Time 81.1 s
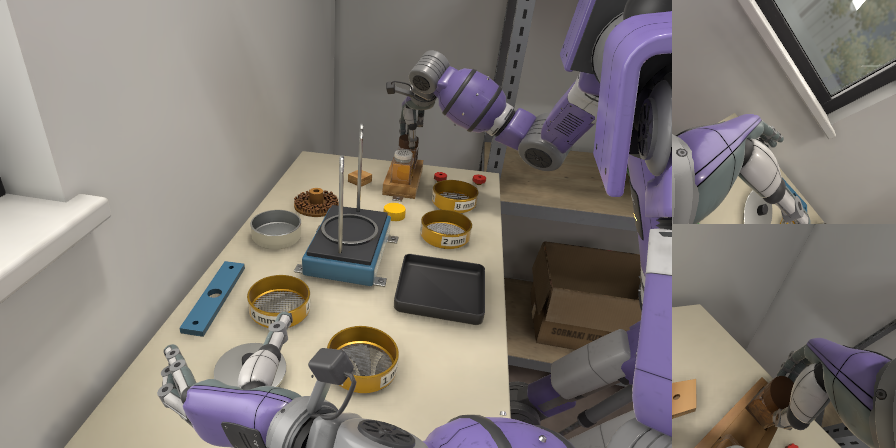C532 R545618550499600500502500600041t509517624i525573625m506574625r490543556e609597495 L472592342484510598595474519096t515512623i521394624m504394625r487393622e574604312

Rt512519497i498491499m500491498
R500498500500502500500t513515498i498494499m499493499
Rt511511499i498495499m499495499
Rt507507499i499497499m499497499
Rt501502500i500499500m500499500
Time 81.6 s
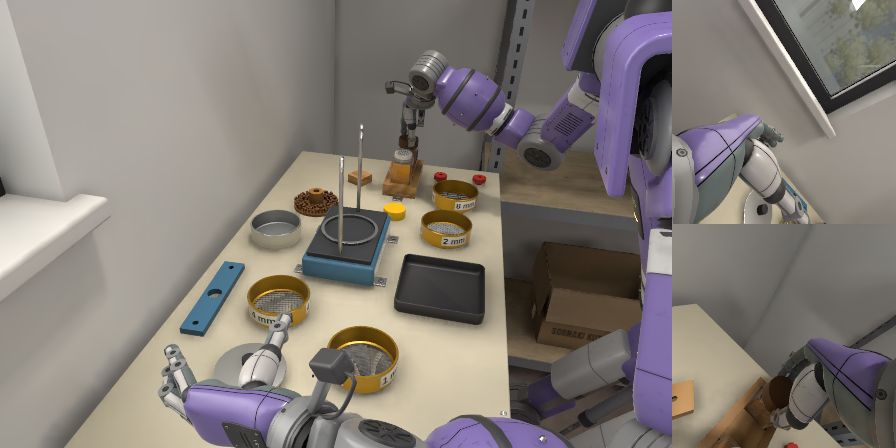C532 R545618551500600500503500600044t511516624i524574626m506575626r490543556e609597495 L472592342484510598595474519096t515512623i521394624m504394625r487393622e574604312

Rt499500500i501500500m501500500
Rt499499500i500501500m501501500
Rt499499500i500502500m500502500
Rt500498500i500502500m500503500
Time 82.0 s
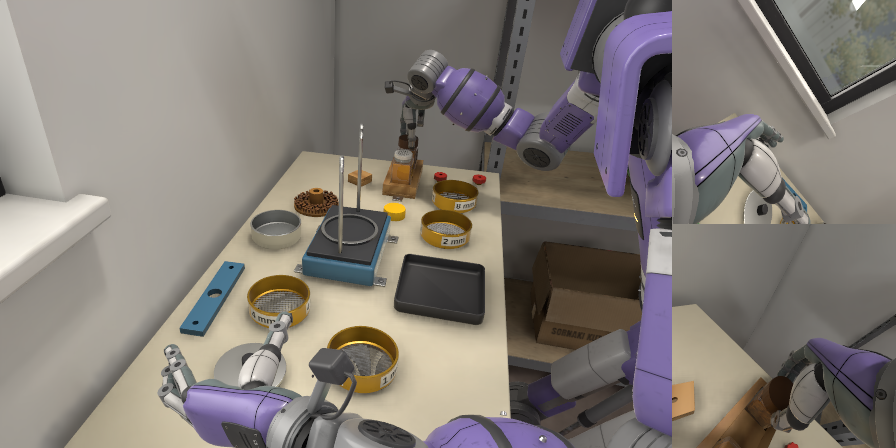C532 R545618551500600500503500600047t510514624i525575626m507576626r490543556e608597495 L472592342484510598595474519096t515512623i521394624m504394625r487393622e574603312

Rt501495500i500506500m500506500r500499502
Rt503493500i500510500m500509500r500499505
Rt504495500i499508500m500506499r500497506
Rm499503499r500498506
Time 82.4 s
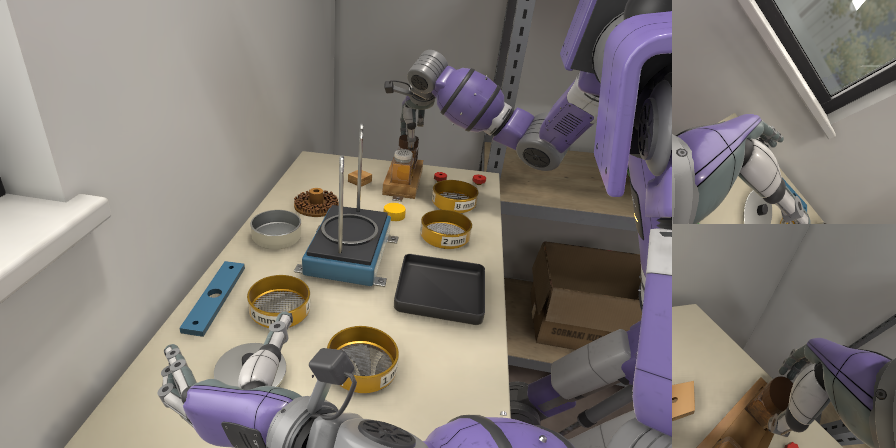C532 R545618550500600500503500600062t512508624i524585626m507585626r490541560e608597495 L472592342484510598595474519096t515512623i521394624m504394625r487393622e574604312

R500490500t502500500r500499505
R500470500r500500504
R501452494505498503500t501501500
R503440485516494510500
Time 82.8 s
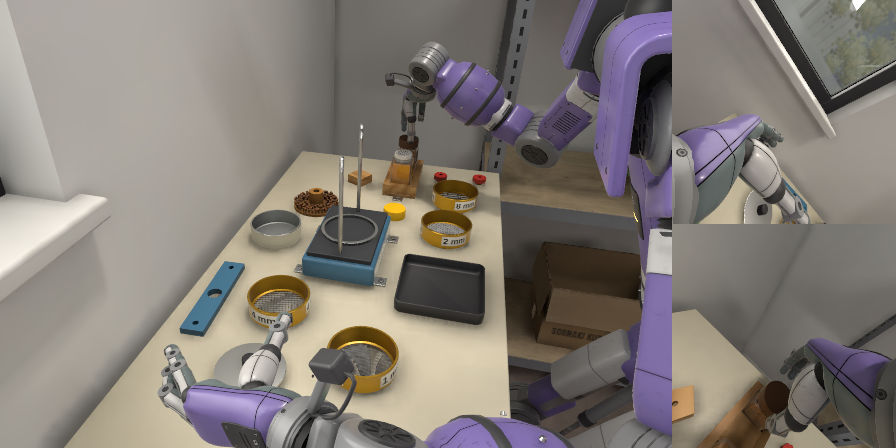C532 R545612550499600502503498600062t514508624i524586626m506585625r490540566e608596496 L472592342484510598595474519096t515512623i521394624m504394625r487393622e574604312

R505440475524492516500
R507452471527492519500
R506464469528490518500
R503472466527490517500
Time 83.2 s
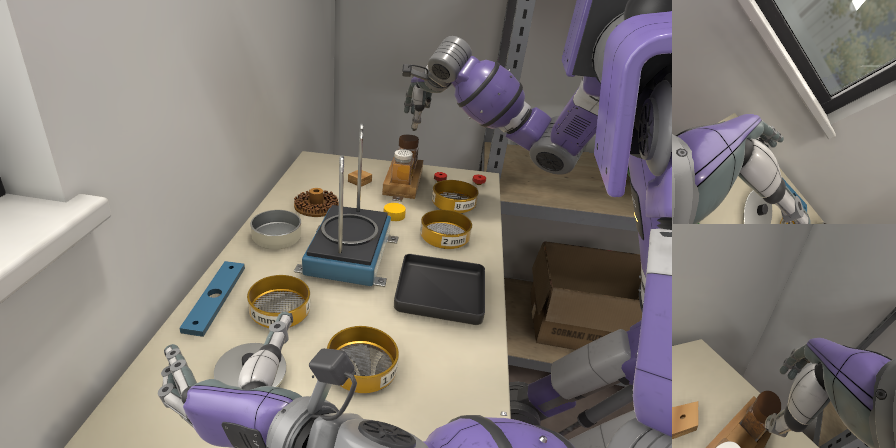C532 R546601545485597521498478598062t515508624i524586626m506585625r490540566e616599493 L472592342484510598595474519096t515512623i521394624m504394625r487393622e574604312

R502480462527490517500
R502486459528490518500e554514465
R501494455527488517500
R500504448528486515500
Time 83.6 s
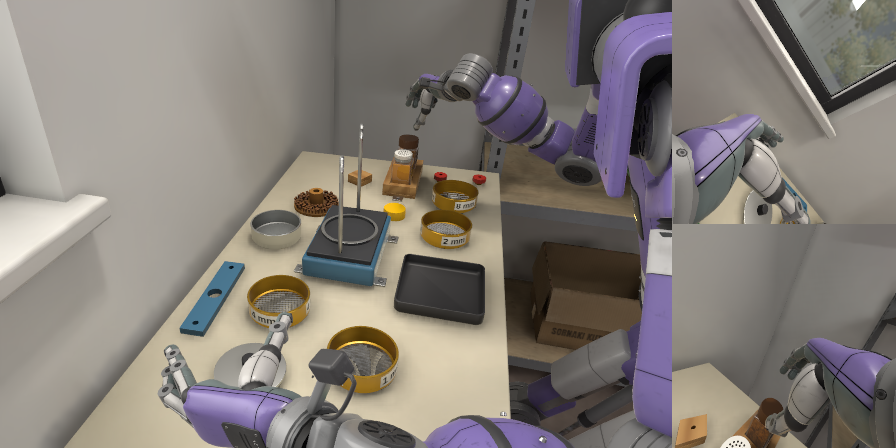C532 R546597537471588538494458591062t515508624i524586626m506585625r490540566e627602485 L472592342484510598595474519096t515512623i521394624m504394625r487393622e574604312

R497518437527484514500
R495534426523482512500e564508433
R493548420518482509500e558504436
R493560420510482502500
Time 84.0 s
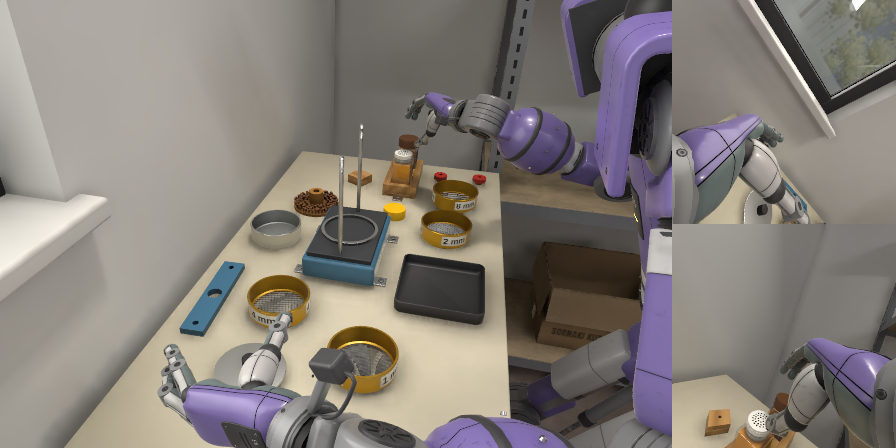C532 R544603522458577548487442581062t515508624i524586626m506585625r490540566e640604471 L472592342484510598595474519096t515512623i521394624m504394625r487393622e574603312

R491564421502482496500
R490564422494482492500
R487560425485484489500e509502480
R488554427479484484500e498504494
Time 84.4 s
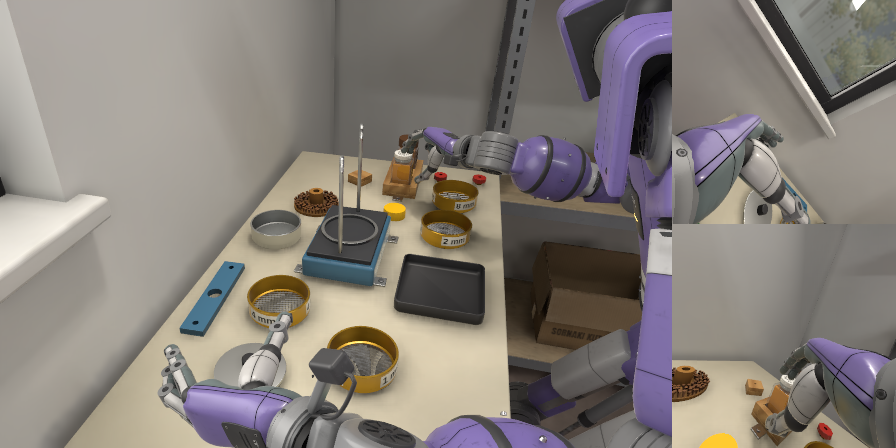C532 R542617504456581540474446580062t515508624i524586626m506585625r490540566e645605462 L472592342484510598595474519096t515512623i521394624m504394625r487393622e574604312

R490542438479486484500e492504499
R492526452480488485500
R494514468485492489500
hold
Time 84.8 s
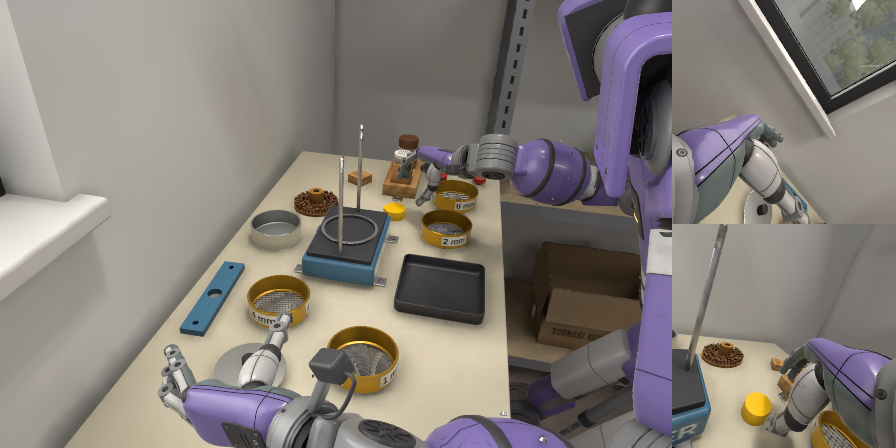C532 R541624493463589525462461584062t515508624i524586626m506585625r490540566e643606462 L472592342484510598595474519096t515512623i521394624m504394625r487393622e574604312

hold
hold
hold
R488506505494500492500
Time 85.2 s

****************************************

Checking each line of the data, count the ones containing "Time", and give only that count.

11